Andrew Small on China’s Influence in the Middle East Peace Process May 10, 2013

Anchor Elaine Reyes speaks with Andrew Small, Transatlantic Fellow of the Asia Program for the German Marshall Fund, about Beijing's potential role in brokering peace between Israel and Palestine

Is There Life for the G20 beyond the Global Financial Crisis? February 24, 2012 / Kati Suominen, Uri Dadush


As the crisis began spreading across the globe, the G20 helped avoid descent into a second Great Depression. It marshaled the large economies to coordinate their stimulus programs, assigned the IMF a large role in carrying out rescues, and helped avert egregious protectionism. On that alone, the institution’s balance sheet is positive, and at a minimum it will continue to provide insurance against the next financial crisis. Though it is hard to discern how many of these positive outcomes owe to the G20 and how much would have happened anyway, the group clearly demonstrated its usefulness in crisis. It has also shown glimpses of its longer-term potential – revising the roles and structures of major institutions and setting the global economic agenda. If it avoids the pitfalls of overpromise, overreach, and bureaucratization, and bridges advanced and emerging countries’ interests, it can establish confidence in the new world order and help build a viable economic architecture for the 21st century.

The G20 must first and foremost avert the temptation to be all things to all nations and instead keep its eye on the ball – the systemic global policy issues short- and long-term- that affect all nations and where major coordinated reforms are needed. Though global imbalances and currency tensions are rightly part of the discussion, the emphasis should be on highlighting and dealing with the domestic policy failures that are the real cause of the pattern rather than look for illusory solutions in new international monetary arrangements or for quick fixes from the mutual assessment process. Strengthening the world trading system will take much more than another pledge to conclude Doha: a reform of the WTO and its negotiations modalities. Much work also remains to be done to establish the broad common principles on financial regulation so as to avert arbitrage and work together when multinational banks start failing. These core issues must be set right before the agenda is broadened further.

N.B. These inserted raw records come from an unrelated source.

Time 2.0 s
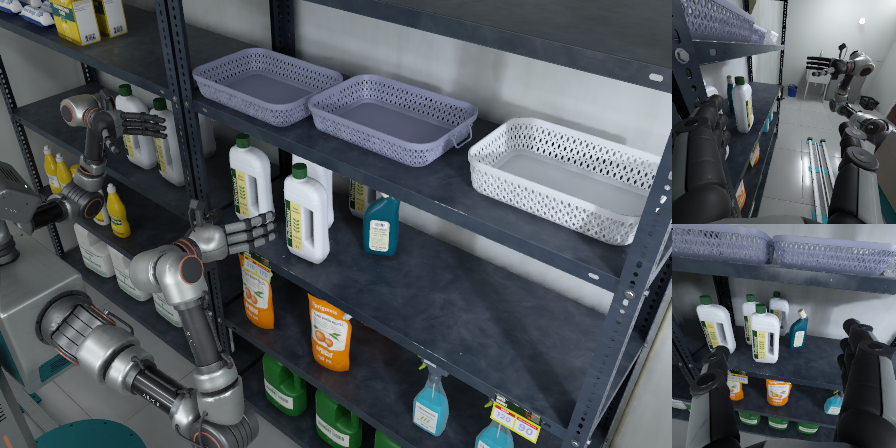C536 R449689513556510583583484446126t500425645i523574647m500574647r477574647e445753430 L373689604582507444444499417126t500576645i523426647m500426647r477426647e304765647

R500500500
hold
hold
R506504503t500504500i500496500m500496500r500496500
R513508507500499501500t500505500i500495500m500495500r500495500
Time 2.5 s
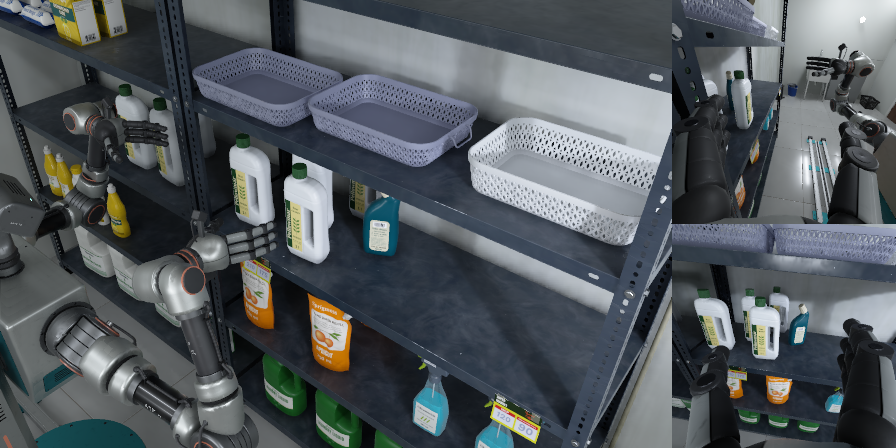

Much will have to get done by each member, at home. While economic linkages have become global, economic fixes are local. Going forward, Europe and the United States must look deep within, much like emerging markets had to do in facing up to their crises (Suominen 2011). The cost of the Eurozone’s common currency is greater fiscal integration and enforcement regime; the price for future economic dynamism is flexible labor markets and curtailed welfare  states. In America, the failure of the budget super committee to reach agreement only increased the urgency to free the world’s leading economy from its exploding debt load.

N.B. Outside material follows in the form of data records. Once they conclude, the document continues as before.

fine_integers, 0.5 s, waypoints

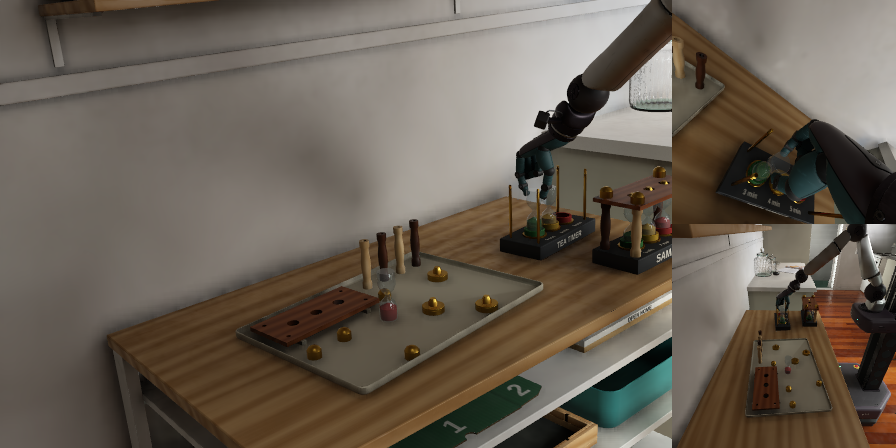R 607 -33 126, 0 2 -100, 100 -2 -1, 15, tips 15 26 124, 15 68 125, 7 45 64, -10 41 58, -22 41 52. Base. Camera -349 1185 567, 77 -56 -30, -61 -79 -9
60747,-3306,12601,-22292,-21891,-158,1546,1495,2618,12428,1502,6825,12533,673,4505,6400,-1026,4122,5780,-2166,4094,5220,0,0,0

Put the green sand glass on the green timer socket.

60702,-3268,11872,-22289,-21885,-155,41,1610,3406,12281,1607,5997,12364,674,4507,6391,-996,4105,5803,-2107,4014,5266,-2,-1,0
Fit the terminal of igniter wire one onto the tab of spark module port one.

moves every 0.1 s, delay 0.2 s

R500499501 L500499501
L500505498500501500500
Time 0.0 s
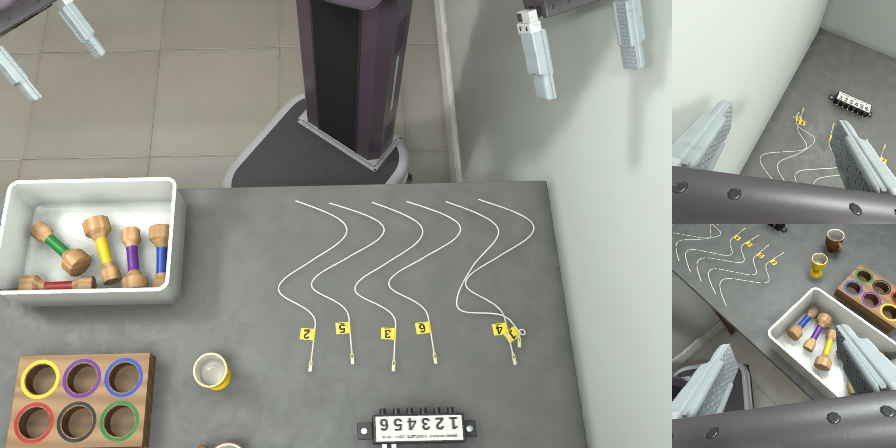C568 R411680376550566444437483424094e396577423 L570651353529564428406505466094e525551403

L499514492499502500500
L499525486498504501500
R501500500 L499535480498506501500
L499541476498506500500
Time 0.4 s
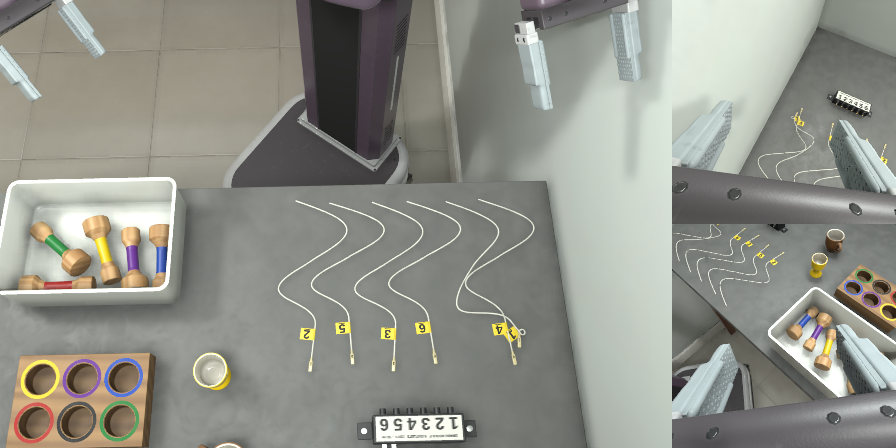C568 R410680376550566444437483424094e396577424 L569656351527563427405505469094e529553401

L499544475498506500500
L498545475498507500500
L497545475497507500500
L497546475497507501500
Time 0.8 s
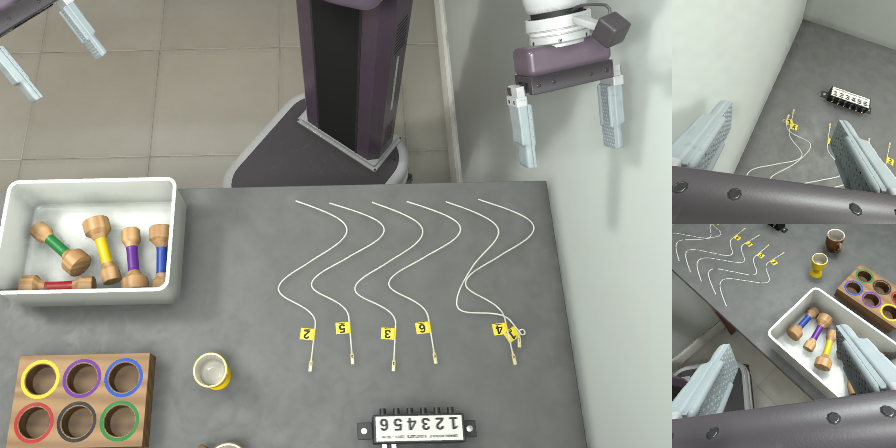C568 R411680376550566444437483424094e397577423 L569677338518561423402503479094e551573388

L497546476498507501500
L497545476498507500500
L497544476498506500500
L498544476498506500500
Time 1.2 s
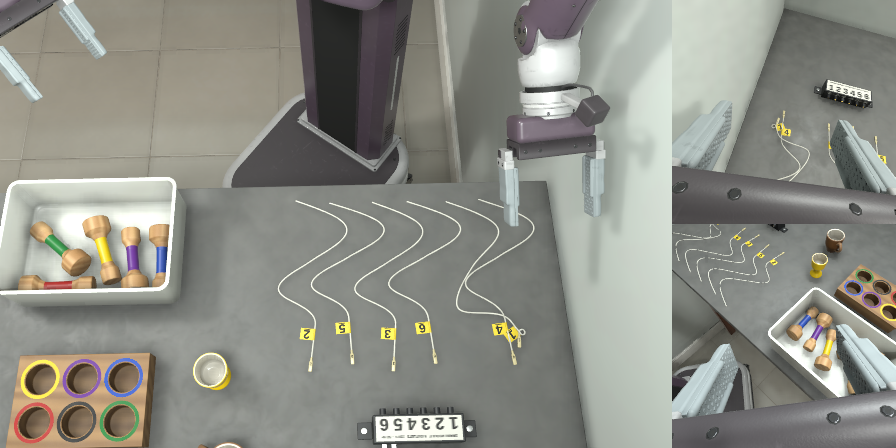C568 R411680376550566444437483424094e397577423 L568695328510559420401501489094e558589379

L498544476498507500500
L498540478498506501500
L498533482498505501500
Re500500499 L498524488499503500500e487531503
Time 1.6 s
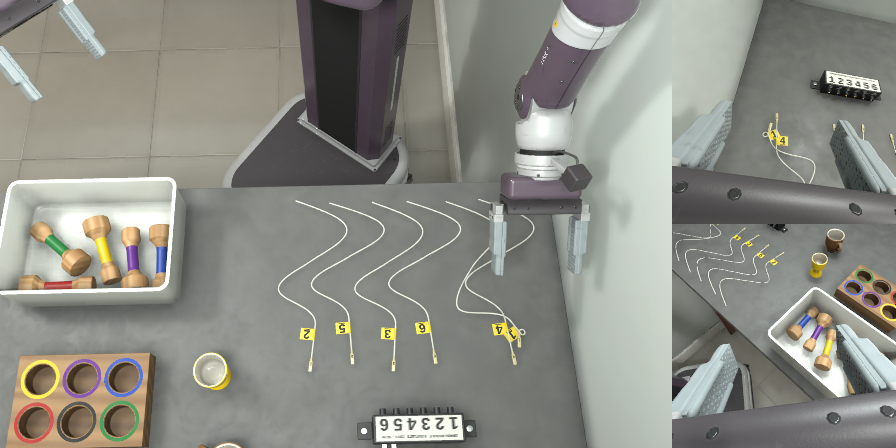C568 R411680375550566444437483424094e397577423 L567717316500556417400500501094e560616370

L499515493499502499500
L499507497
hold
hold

And yet, getting to growth in the interdependent modern world takes far more give-and-take. China, India, Brazil and other emerging market economies know that advanced nations’ recovery and global rebalancing are in their economic self-interest, but now must act on that understanding. By paving the way to growth, they would show the global leadership they seek – which, after all, is not about new seats in international institutions, but about stepping up to the plate at the world’s hour of need.

As it faces up to the global challenges, the G20 must avoid becoming a white elephant, the fate of all too many international endeavors. Repeated failures by the G20 to meet its commitments on rebalancing, the Doha Round, financial regulations, and other policy areas will quickly chip away at the group’s credibility and relegate it to irrelevance. The leaders should not underestimate such a prospect. The key factor between success and failure is leadership. Just like the G5 or G7, the G20 requires leadership for generating useful policy ideas and building support for action around them. And just like in the past, there are only a handful of members that can swing the big decisions. Of those, the United States is still by far the most important and the only plausible leader. And as in the past, it leads best by example and vigor of its economy. On that score, it now has a long way to go.